There were other highlights over the weekend. Little Boots drew a large crowd (of adolescent boys and chindies, no less) and performed a well received set that belied the rather lukewarm critical and commercial reception she’s received this year. The Horrors followed closely behind, bravely favouring their new, superior and unexpectedly Shoegaze material over their older, adolescent garage rock material which I imagine most of the crowd had come out to see.

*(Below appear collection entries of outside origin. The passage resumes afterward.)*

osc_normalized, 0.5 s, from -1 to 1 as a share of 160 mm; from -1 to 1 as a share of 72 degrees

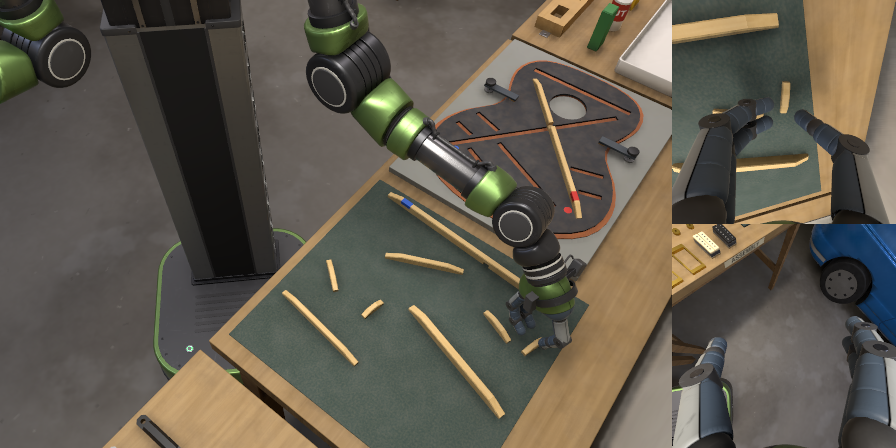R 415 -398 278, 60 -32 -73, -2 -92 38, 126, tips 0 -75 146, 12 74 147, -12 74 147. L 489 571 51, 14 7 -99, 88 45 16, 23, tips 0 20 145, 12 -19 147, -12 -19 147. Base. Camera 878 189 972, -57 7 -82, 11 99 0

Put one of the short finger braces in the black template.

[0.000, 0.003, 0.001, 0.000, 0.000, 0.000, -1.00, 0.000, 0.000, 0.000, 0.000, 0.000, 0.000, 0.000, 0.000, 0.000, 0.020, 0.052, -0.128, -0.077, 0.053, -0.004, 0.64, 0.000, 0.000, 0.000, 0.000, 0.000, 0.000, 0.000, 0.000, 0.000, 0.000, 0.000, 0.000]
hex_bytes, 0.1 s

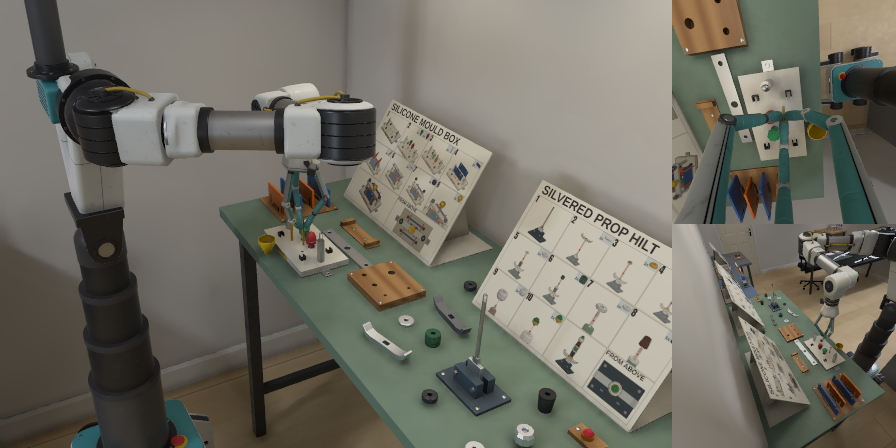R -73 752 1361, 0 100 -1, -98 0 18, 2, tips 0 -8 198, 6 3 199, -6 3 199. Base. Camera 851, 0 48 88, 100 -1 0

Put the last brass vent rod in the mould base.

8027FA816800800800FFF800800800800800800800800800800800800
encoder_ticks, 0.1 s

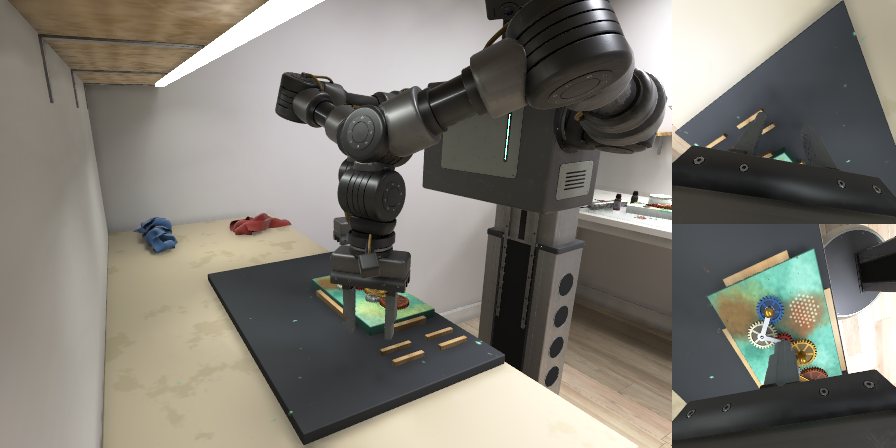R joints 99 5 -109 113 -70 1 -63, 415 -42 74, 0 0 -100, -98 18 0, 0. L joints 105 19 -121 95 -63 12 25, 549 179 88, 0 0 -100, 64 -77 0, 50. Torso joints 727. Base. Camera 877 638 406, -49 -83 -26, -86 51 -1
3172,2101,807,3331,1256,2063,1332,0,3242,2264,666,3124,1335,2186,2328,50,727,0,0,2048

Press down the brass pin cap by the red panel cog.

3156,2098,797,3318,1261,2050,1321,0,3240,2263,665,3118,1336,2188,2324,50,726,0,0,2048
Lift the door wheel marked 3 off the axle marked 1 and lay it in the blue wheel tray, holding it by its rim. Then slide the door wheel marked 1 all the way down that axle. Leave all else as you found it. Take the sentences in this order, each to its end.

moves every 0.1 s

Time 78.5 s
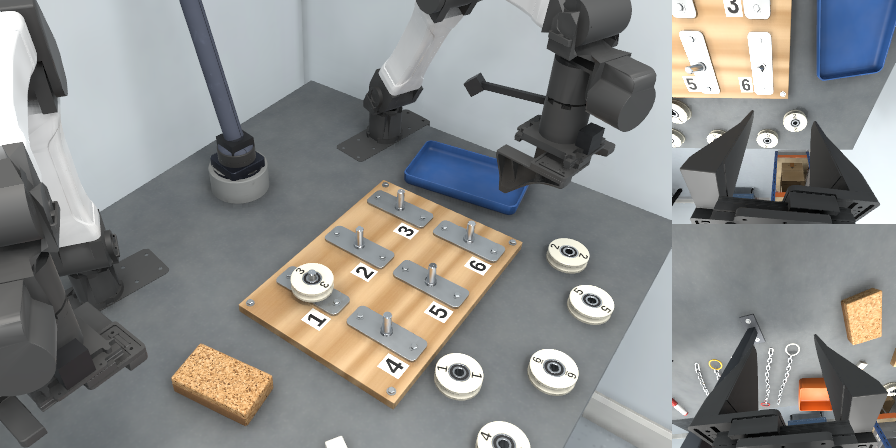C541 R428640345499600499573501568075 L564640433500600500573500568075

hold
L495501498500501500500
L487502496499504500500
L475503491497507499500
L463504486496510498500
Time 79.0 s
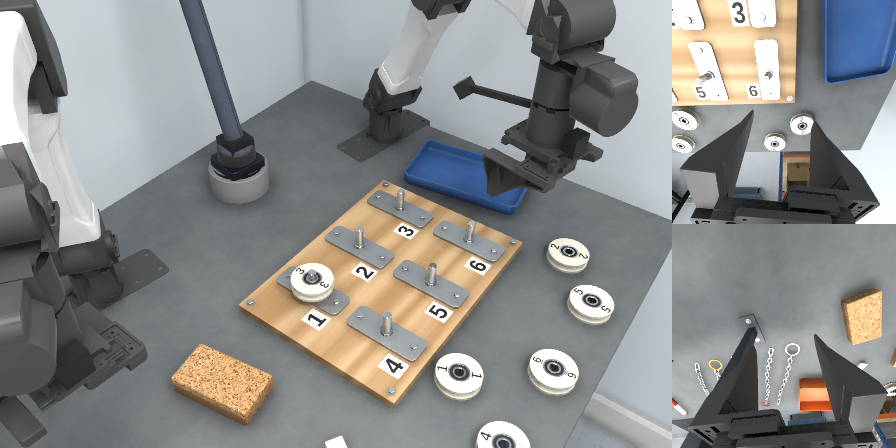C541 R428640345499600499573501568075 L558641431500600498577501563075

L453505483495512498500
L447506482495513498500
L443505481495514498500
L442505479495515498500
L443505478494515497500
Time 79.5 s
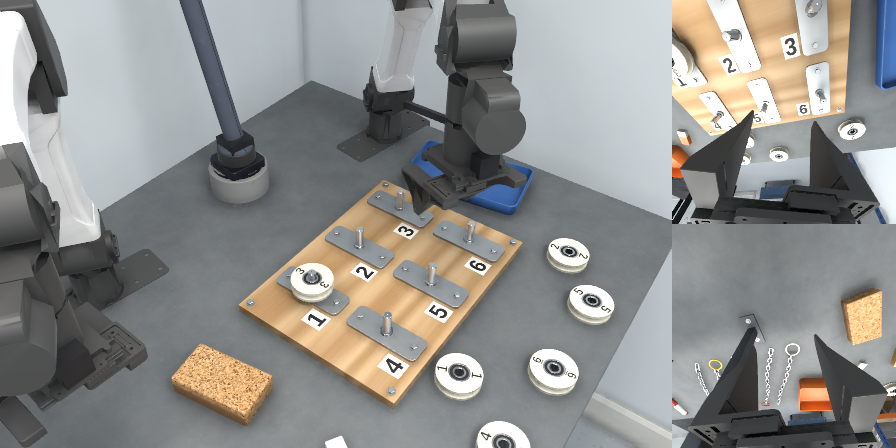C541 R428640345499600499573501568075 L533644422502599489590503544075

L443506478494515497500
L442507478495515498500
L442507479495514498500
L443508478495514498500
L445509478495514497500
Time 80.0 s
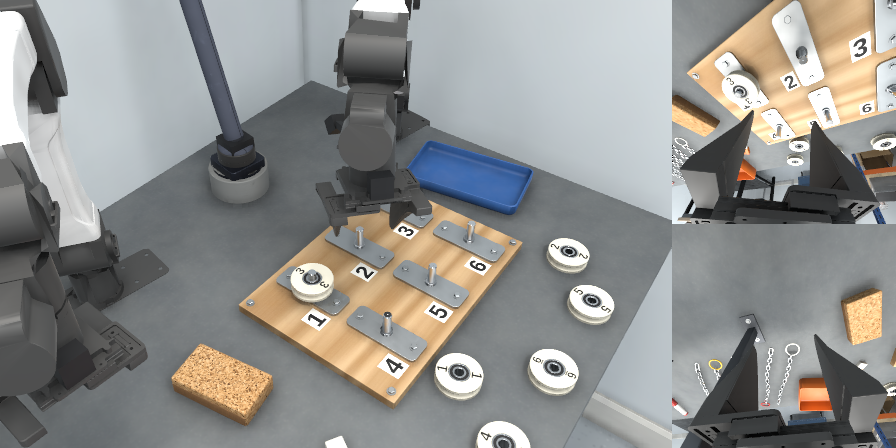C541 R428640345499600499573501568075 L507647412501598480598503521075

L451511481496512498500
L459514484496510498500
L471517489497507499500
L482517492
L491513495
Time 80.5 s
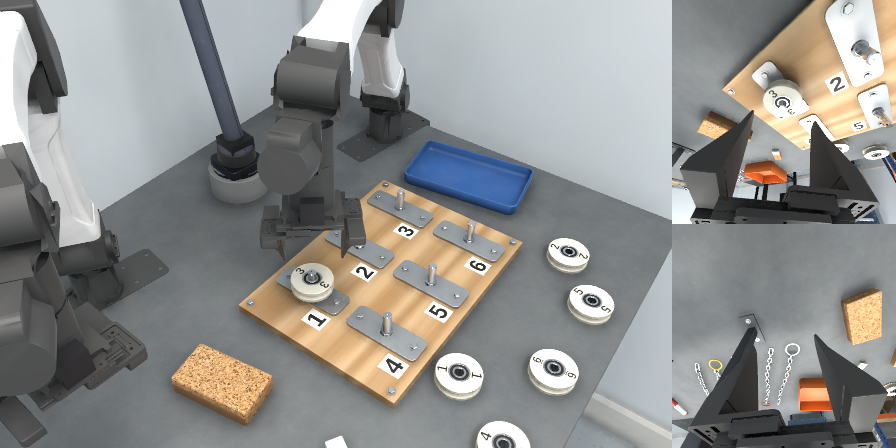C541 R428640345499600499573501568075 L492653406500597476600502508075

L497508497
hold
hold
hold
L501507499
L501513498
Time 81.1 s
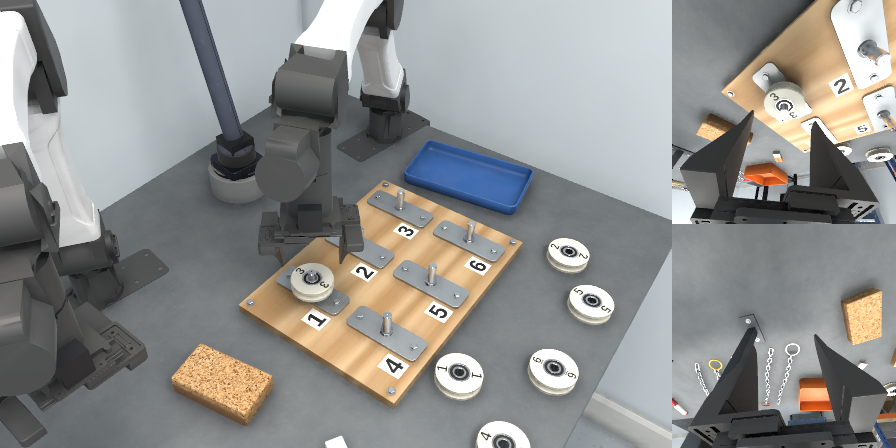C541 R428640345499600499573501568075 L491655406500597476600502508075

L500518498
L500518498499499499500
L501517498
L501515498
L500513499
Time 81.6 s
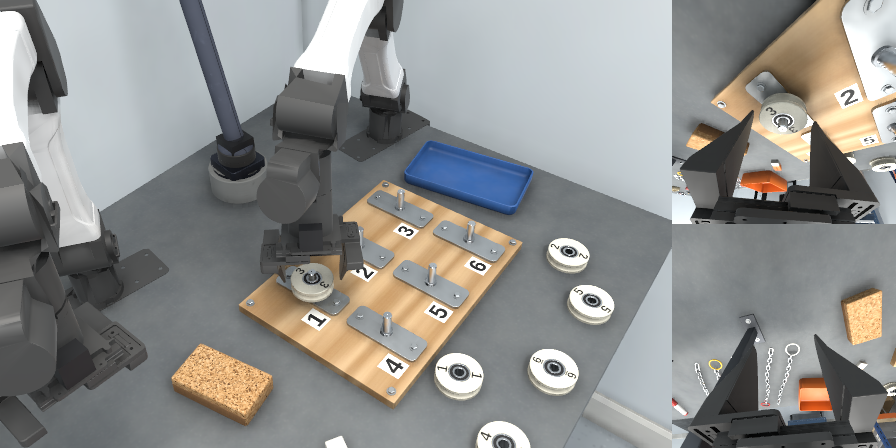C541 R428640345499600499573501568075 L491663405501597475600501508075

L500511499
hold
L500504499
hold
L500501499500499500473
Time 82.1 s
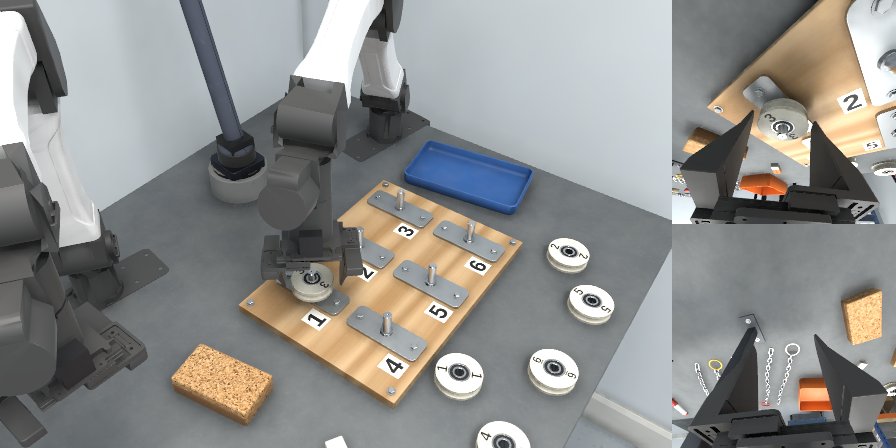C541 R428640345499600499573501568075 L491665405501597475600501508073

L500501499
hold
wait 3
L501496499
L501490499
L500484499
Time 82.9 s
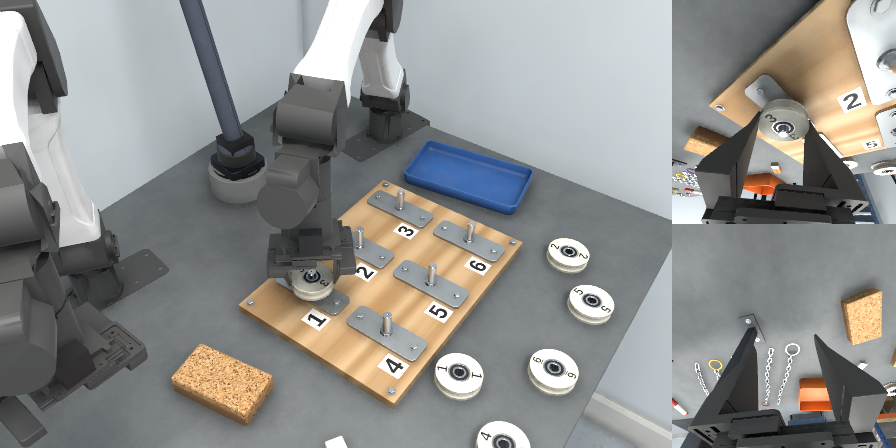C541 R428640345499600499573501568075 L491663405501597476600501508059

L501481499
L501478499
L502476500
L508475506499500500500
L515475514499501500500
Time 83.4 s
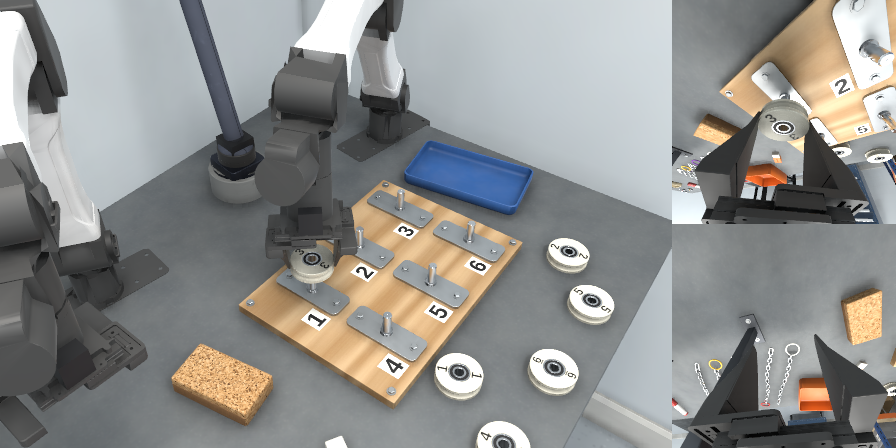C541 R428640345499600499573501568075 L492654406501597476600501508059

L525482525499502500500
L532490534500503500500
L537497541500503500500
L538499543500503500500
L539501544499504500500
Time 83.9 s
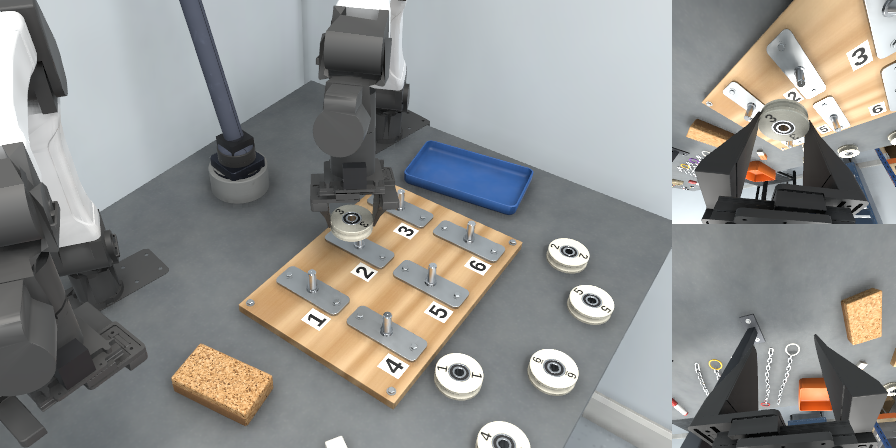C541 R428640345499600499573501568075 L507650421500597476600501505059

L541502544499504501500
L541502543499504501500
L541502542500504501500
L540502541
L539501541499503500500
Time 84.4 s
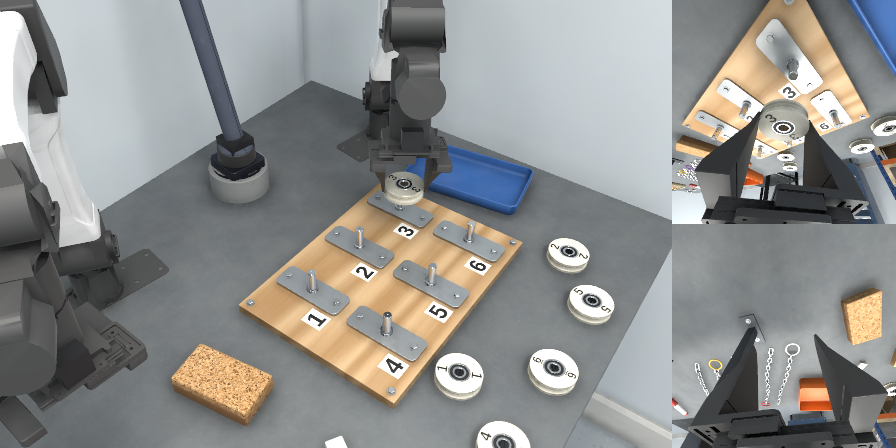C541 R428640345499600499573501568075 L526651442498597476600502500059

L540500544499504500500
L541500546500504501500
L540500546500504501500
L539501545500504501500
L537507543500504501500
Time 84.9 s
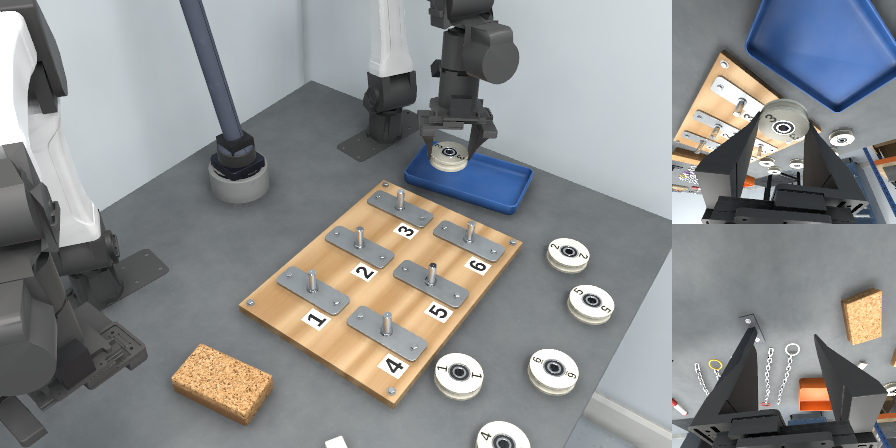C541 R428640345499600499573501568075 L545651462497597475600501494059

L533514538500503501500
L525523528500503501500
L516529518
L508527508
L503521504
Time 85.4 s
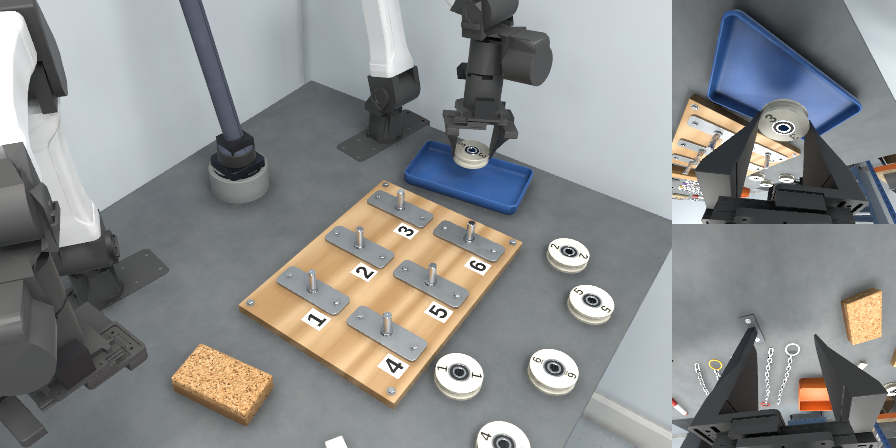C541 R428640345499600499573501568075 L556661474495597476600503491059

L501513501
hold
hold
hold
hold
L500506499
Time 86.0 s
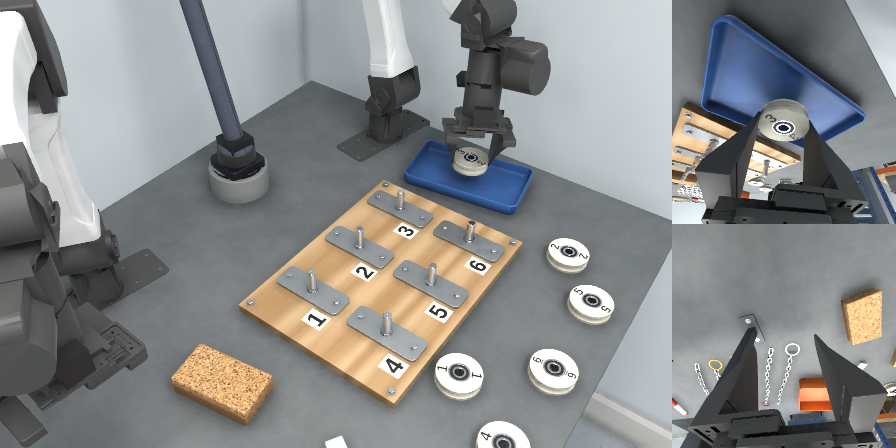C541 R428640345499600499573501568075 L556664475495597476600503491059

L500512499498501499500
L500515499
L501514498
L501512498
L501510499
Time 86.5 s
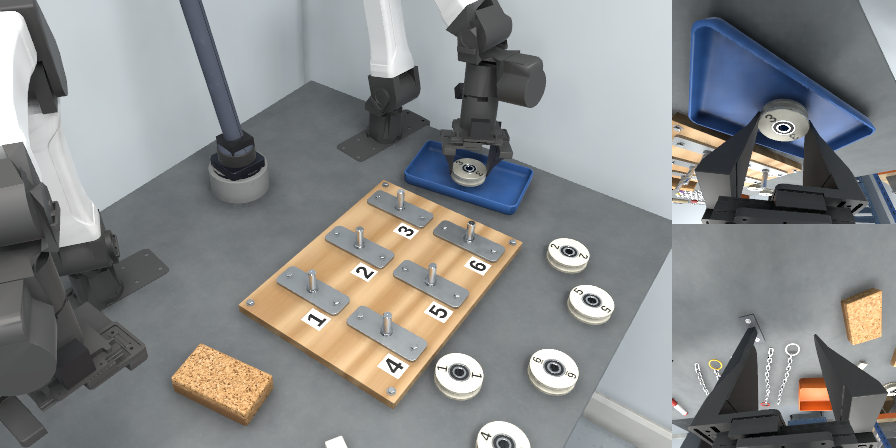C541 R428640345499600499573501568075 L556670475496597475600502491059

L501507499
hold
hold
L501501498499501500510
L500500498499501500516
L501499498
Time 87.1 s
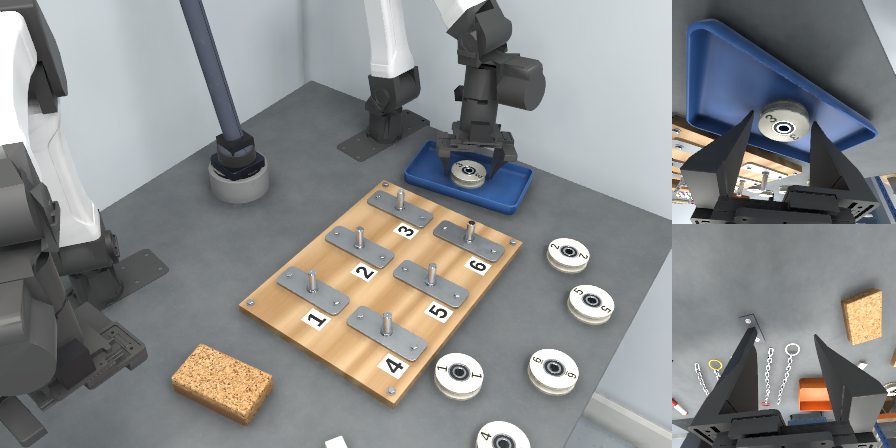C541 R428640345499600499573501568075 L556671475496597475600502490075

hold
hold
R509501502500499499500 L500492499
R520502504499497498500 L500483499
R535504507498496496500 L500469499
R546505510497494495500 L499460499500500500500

It was wonderful to witness a tent full of chindes still sweaty from moshing moronically to ‘New in Town’ somewhat hypnotised by the sprawling, eight-minute krautrock of ‘Sea within a Sea’.

The Sunday ‘Indie’ line-up of Vampire Weekend, Yeah Yeah Yeahs and Bloc Party was an enjoyable and surprisingly chilled evening. Most of the chindies seemed to be elsewhere for the Vampire and YYY sets, though some crept back in to dance around to the banging beats of ‘Mercury’ (Mer-Mer-Mercuuurry).

Other notable mentions go out to Patrick Wolf, who provided a wonderfully camp performance in the NME tent on Saturday which somehow managed to squeeze a costume change into its 45 minute run-time; Them Crooked Vultures, who might not have an album that reflects their considerable talents on their hands, but did provide an more than adequate soundtrack to mosh to for perhaps the first time of the weekend, and provided me with the pleasure of seeing John Paul Jones in the flesh. Vampire Weekend provided some much needed sunshine to an overcast Sunday evening when I was getting more than a little fed up. The new material sounds great, too, probably one of the few occurrences of the weekend when the crowd didn’t let out a disgruntled sigh when presented with a band plugging their new album, as happened for the Arctic Monkeys the night before. Contra is sounding sweet. I can’t remember any of the songs, but I enjoyed them all, a lot.

Despite all my criticisms, I had a good time. I don’t imagine Reading will change anytime soon; its commercial viability rests too much on corning that post-GCSE market I imagine, its line-up and general ethos mirrors this. I think it’s more a case of it being me not them. At the venerable age of 19 I just feel too old for a lot of the shit that Reading threw at me. Without that Sunday line-up or more specifically, Radiohead it would have been considerably worse. Glastonbury and maybe a niche, medium-sized festival with crèche facilities next year methinks.